A friend of mine who goes by the name Developer runs the label. We have worked together for many years now and we have thrown Modularz parties together. I am a founding member of Modularz.

What came first, the music or parties?

The whole concept was Adrian’s [Developer]. He asked me to be involved, I agreed and it started out as a party. We went ahead and held some parties in Los Angeles which were very small loft parties where anywhere from 150 to 200 people would show up. They had intimate settings with good sound. He then said he wanted to incorporate a label, this was around 2007. From there he evolved the Modularz sound and developed a label, that’s where things are at the moment. You will be seeing more material from me in the future on Modularz.
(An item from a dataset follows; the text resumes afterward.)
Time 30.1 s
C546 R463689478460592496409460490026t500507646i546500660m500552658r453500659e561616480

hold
Does Modularz primarily focus on artists from the west coast?

I think there is a foundation of west coast artists but it will be branching out, there will be some more releases coming soon.

Promoters like Droid Behavior have helped shine a spot light on the Los Angeles scene. Has it always been there or are people just starting to take notice of it now?
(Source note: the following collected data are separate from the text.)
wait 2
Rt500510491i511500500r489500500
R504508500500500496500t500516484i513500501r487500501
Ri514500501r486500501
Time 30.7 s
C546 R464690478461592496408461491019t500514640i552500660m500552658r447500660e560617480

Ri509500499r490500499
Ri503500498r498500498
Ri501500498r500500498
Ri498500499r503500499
I think it has always been around. But I also think what has happened is there has been an increase in music production and I think that has broadened the spotlight. I also think the techno events that are happening out here have also been top notch. The top European techno producers are all flying out here to play, so it was just a matter of time before the production out here got a proper platform.

You also talk of techno being funky.

That is something that I have always had as a part of my music and sound. I always incorporated funk and rhythm into the machine. I think that is a very important element to techno music. Just ask Derrick May.

You’re a long time player in the techno game. Who’s productions have you consistently enjoyed over the years and who’s productions of late are your particularly enjoying.

I have always enjoyed Jeff Mills, Regis, Luke Slater and James Ruskin. In terms of new artists I really like Northern Structures, AnD a lot of what is happening on Token records as well as over at Hardwax with guys like Henning Baer. In terms of the American stuff I’ve been enjoying James Johnson, Silent Servant, Truncate, and Brooks Mosher who recently released a 12” on Dolly.

What is your relationship like with Henning Baer?

We have some similar philosophies and taste in music. I really enjoy some of the things he was working on and we were able to connect and write some music together. I’m really happy about that, he has a really nice 12” on Sonic Groove.

Your sound is quite affiliated with Europe, more so than any other Detroit or Chicago artist. Why do you think that is?

I think it is based on several reasons. A lot of it has to do with the style I make and the influences its had on me. I think it also it has a lot to do with how I got my start. I put out my first record on a Dutch label so I was immediately embraced by the European market. From there I was able to work and collaborate with European artists more frequently. No disrespect to any American producers at all, I have a lot of respect and love for all of them, but I was able to get my start and foot in the door in Europe.

Whats coming up for Fanon Flowers?

I don’t like to give away a lot but I can tell you this. There is a new Mechanisms 12” coming soon that will have four remixes by Oscar Mulero, Henning Baer, Subjected, and myself. I also have some other projects coming up with Henning, I’m not sure at the moment what label it will be released on under what alias and I have a remix coming out soon with Ancient Methods for a Spanish label called Ballistic Records which I’m really excited about. That’s all I’m going to say for now because the ink is not dry yet on the rest. Let’s just say there is going to be some increased output from Fanon Flowers.

What is your favourite tea?

Green tea. I like the light refreshing taste.